Government bond prices fell. The yield on the benchmark 10-year Treasury note, which moves opposite its price, jumped to 3.55 percent from 3.47 percent late Wednesday.
Though the stock market has not recovered all the ground it lost in March, when the credit crisis reached a critical point and led to the buyout of Bear Stearns Cos., investors launched a strong comeback last week. Wall Street is growing more optimistic that stocks and the companies that issue them may be starting to rebound from a long slump due to tight credit and a sluggish economy.
“Overall, I’m getting the sense here that the Street is starting to focus on fundamentals and the timing of a potential recovery in the economy, and trying to move past the credit crisis,” said Craig Peckham, market strategist at Jefferies & Co.
That’s not to say the market volatility seen over the past several months has subsided for good, however. As earnings pour in over the next couple weeks, it’s possible investors could grow anxious again — especially if banks reveal bigger losses than expected, Peckham said, and in more types of debt than anticipated.
Alcoa’s results might stir some of that anxiety. The company said it earned 37 cents per share in the first quarter, compared to analysts’ expectations of 48 cents. The company’s stock was down $1.56, or 4 percent, at $37.44 in regular trading and fell further in after-hours dealings.
But there were many signs during the day that Wall Street was feeling more optimistic.
After news that Washington Mutual might sell a stake for cash — a move that other banks such as Citigroup Inc., Merrill Lynch & Co. and Morgan Stanley have also made — WaMu shares shot up $2.98, or 29 percent, to $13.15. Other banks rose as well; Merrill rose $1.30, or 2.8 percent, to $47.55, and Bear Stearns rose 20 cents to $10.67 and Goldman Sachs rose $3.33 to $178.73.

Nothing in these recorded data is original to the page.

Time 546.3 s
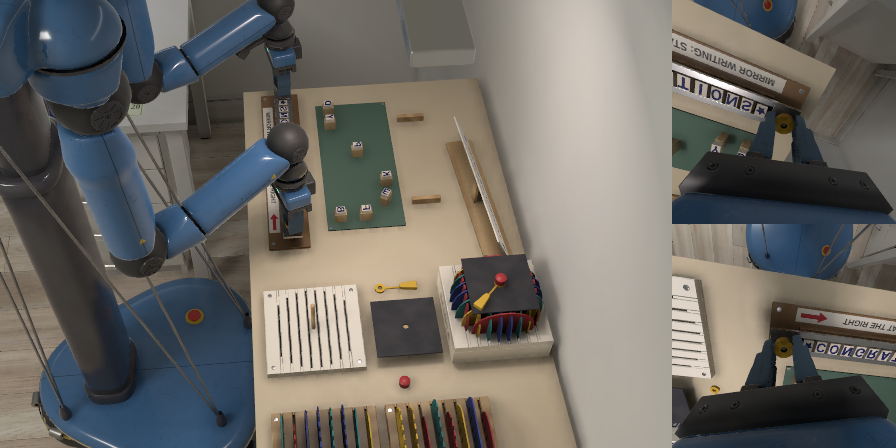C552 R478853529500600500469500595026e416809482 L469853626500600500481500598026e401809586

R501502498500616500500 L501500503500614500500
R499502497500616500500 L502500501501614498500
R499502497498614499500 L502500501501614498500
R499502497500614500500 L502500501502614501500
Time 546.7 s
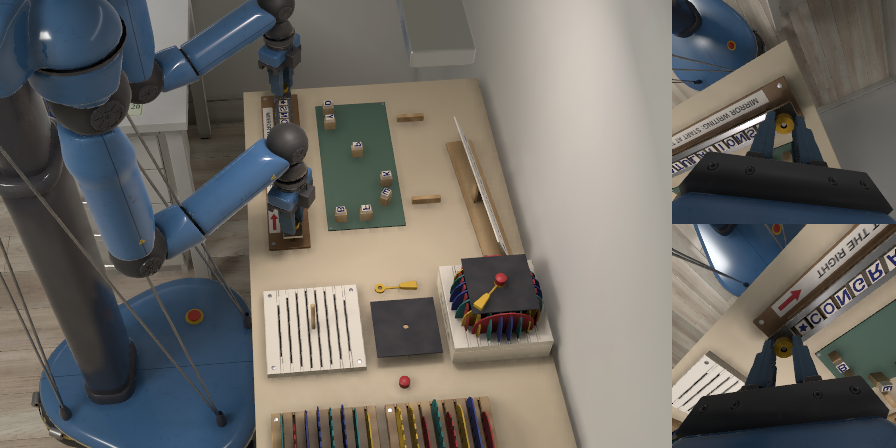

In other dealmaking news, Swiss pharmaceutical maker Novartis AG said it will spend about $38 billion in a two-step bid for a majority stake in U.S. eye-care company Alcon Inc. Alcon rose $2.19 to $150.63, and Novartis fell $2.12, or 4 percent, to $50.
Discover Financial Services LLC said it was buying the Diners Club International card network from Citigroup Inc. for $165 million. Discover rose 95 cents, or 5.5 percent, to $18.09, while Citi rose 52 cents, or 2.2 percent, to $24.60.

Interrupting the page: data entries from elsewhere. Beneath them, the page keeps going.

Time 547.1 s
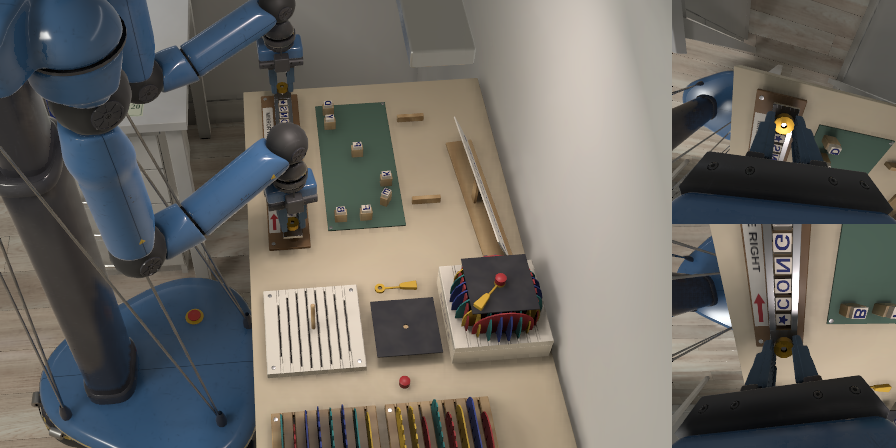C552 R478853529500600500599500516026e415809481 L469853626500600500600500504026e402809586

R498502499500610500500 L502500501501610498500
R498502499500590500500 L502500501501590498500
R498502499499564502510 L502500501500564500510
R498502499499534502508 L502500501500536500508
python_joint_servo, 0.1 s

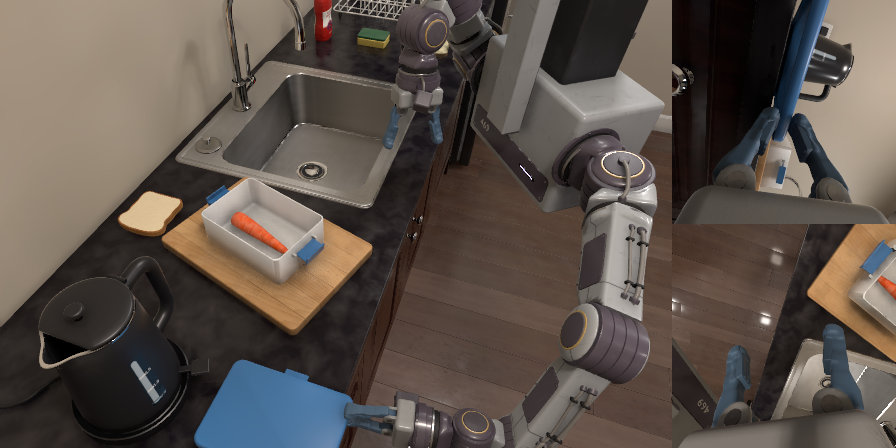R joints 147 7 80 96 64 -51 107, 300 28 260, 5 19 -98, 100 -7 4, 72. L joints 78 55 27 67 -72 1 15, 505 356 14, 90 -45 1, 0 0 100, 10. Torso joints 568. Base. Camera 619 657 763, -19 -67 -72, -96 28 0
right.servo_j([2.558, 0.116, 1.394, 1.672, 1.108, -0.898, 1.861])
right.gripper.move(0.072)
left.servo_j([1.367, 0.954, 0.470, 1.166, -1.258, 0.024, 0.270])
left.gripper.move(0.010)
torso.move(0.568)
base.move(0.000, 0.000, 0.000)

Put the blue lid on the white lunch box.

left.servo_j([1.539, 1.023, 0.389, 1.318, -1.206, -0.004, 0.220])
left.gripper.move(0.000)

And Microsoft Corp. gave Yahoo Inc. a three-week deadline to agree to a takeover, or, Microsoft said, it would launch a proxy fight for control of the company. Yahoo fell 66 cents, or 2.3 percent, to $27.70, while Microsoft closed flat at $29.16. Yahoo said the deal isn’t in the best interests of its shareholders, and called Microsoft’s proxy threat counterproductive.
Last week, stocks advanced as investors found relief in reports that Lehman Brothers Holdings Inc. and Switzerland’s UBS AG are selling stock to raise cash and Merrill Lynch & Co. believes it has sufficient cash to continue operating. Despite a report Friday showing the third straight month of job losses in March, the Dow finished last week up 3.22 percent, the S&P 500 index rose 4.86 percent, and the Nasdaq rose 4.20 percent.

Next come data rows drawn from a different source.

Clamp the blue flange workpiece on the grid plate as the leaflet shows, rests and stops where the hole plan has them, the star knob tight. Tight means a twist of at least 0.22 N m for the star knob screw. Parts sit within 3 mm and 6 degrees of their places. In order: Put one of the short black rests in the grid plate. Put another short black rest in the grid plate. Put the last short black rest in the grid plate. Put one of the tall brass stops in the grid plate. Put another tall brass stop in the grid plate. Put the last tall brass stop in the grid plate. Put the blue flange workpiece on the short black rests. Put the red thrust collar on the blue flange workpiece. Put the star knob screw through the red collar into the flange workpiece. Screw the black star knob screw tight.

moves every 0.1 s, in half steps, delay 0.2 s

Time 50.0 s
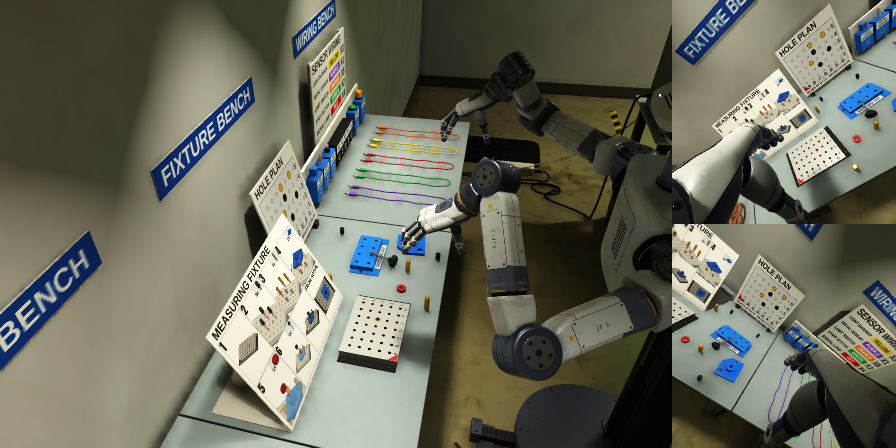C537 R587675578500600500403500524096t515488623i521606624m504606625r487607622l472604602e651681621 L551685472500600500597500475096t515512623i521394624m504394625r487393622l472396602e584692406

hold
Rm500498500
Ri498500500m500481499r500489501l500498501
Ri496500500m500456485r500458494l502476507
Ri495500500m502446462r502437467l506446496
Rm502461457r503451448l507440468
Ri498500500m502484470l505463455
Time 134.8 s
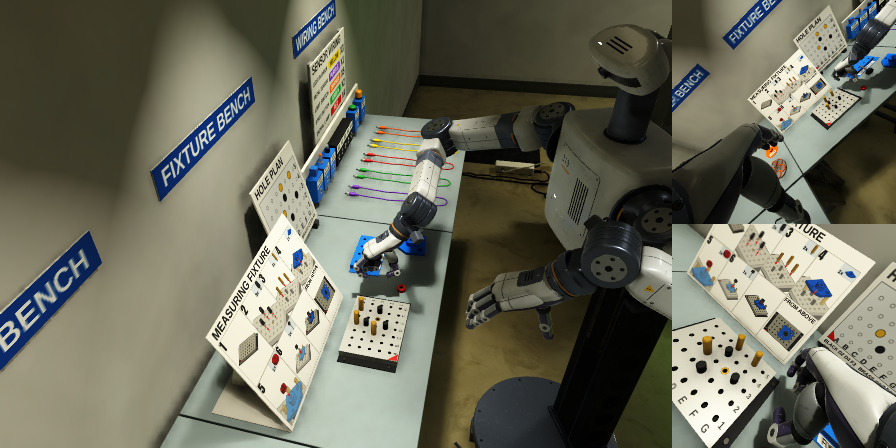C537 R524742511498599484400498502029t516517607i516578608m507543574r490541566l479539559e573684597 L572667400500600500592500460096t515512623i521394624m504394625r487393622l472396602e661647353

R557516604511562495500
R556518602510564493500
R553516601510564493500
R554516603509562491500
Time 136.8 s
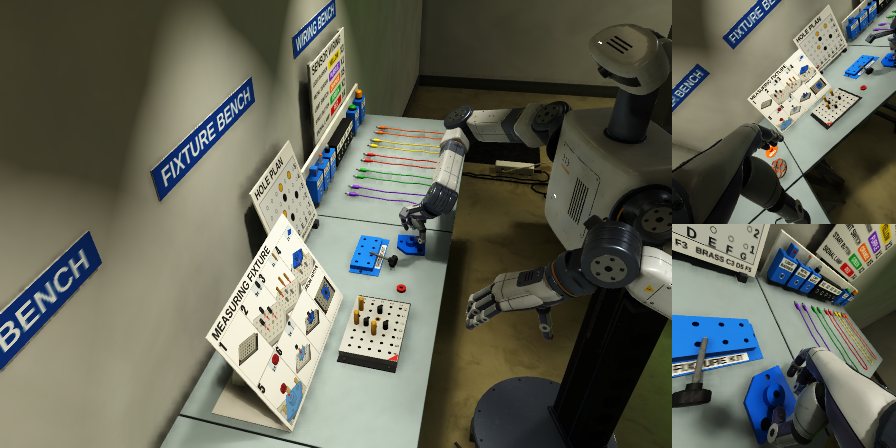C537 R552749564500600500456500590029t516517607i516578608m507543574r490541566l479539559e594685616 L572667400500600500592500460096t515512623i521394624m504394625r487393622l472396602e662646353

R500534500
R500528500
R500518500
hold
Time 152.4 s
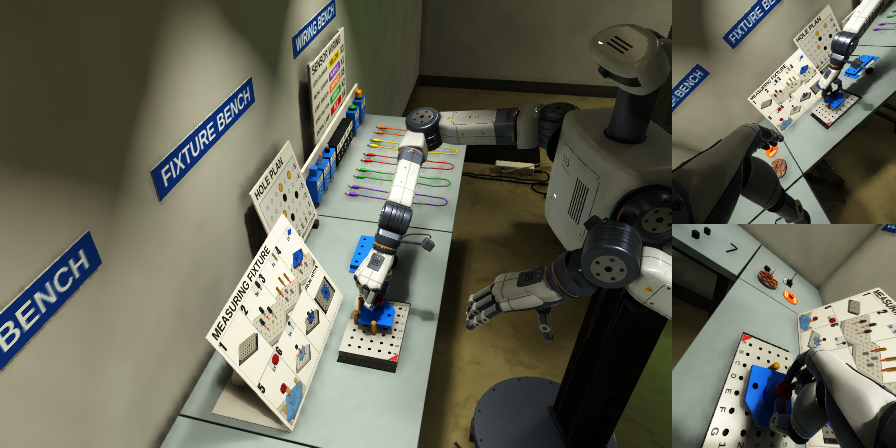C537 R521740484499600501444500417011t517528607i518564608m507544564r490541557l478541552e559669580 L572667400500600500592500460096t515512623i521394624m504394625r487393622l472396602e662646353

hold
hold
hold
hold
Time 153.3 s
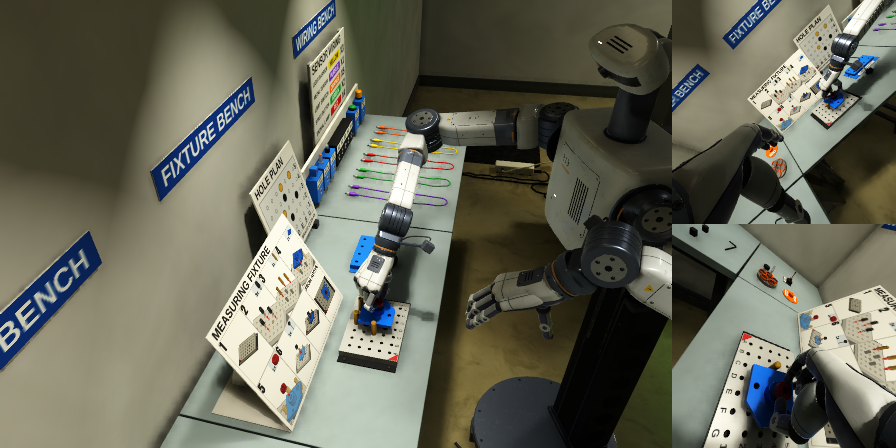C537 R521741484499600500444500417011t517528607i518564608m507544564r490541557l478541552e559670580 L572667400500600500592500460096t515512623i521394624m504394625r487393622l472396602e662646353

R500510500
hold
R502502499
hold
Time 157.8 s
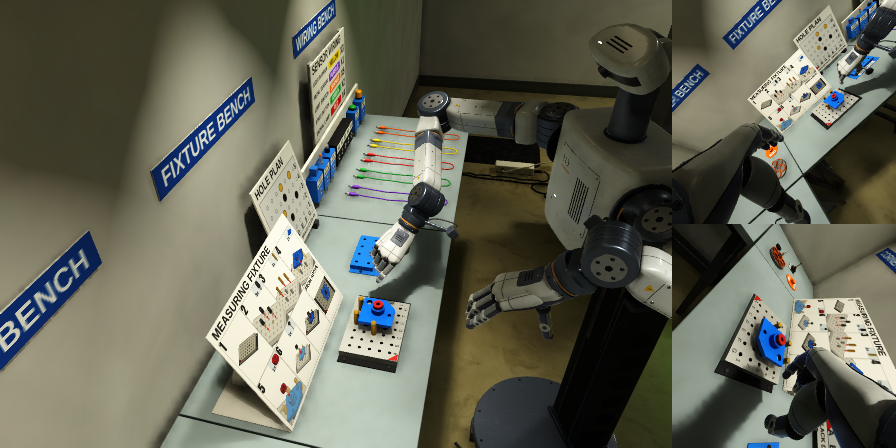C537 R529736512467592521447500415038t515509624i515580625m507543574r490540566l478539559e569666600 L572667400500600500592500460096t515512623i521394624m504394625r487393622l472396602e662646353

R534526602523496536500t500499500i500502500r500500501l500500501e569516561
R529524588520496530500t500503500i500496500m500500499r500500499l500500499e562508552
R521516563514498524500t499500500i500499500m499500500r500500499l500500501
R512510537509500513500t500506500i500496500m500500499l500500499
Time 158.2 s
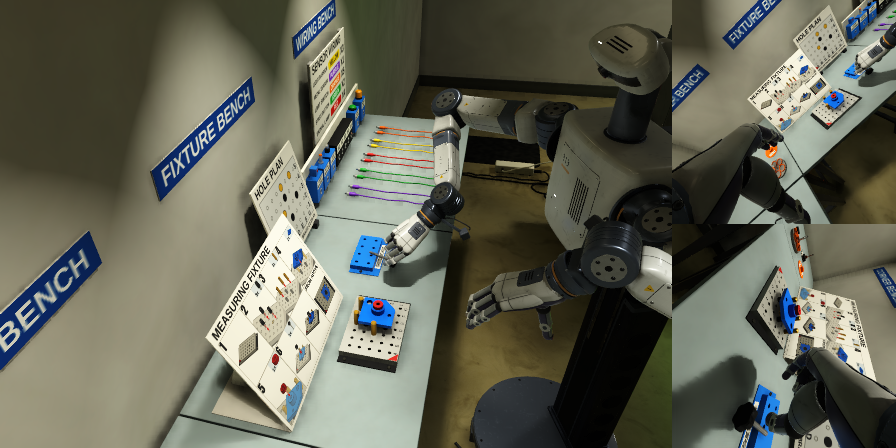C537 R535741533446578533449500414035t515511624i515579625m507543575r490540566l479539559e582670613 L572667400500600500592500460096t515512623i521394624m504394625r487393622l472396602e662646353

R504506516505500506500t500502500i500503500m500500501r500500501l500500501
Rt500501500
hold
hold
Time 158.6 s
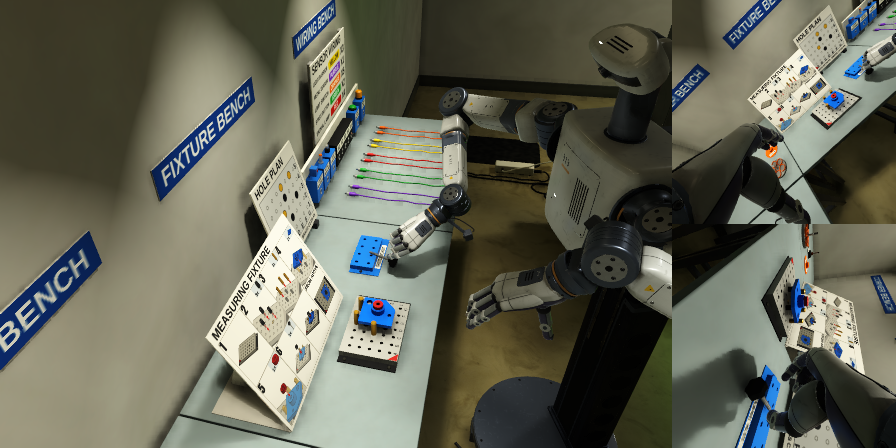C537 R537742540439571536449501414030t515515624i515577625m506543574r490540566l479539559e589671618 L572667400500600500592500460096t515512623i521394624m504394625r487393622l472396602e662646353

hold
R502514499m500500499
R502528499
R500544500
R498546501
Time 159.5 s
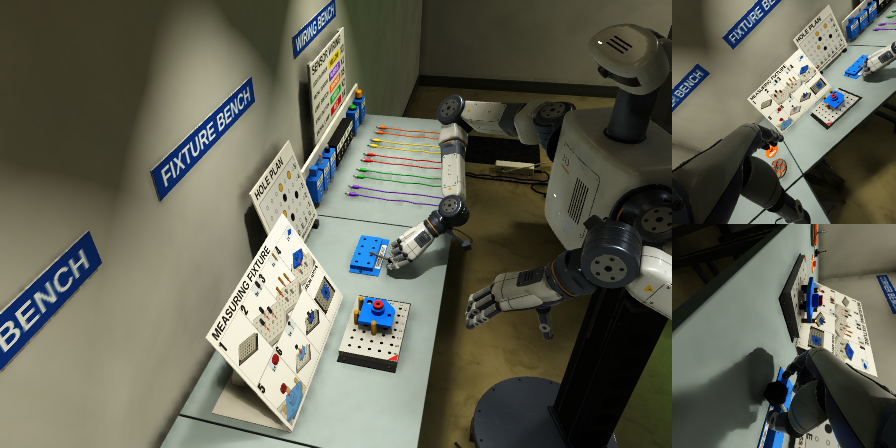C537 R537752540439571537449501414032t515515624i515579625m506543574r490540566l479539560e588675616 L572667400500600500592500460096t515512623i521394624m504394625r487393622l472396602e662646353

Even as Martin Feldstein, chief executive of the National Bureau of Economic Research, said Monday on CNBC he personally believes the U.S. economy has been slipping into recession since January, stocks largely held onto those gains. The NBER has not officially decided whether the economy is in recession, and normally is not able to until after the fact.
Light, sweet crude rose $2.70 to $108.93 a barrel on the New York Mercantile Exchange. Gold prices also increased, and the dollar gained against most other major currencies.
Advancing issues outnumbered decliners by about 9 to 7 on the New York Stock Exchange, where volume came to a light 1.27 billion shares.
The Russell 2000 index of smaller companies fell 1.05, or 0.15 percent, to 712.68.
Overseas, Japan’s Nikkei stock average rose 1.18 percent. Britain’s FTSE 100 added 1.14 percent, Germany’s DAX index rose 0.85 percent, and France’s CAC-40 rose 0.89 percent.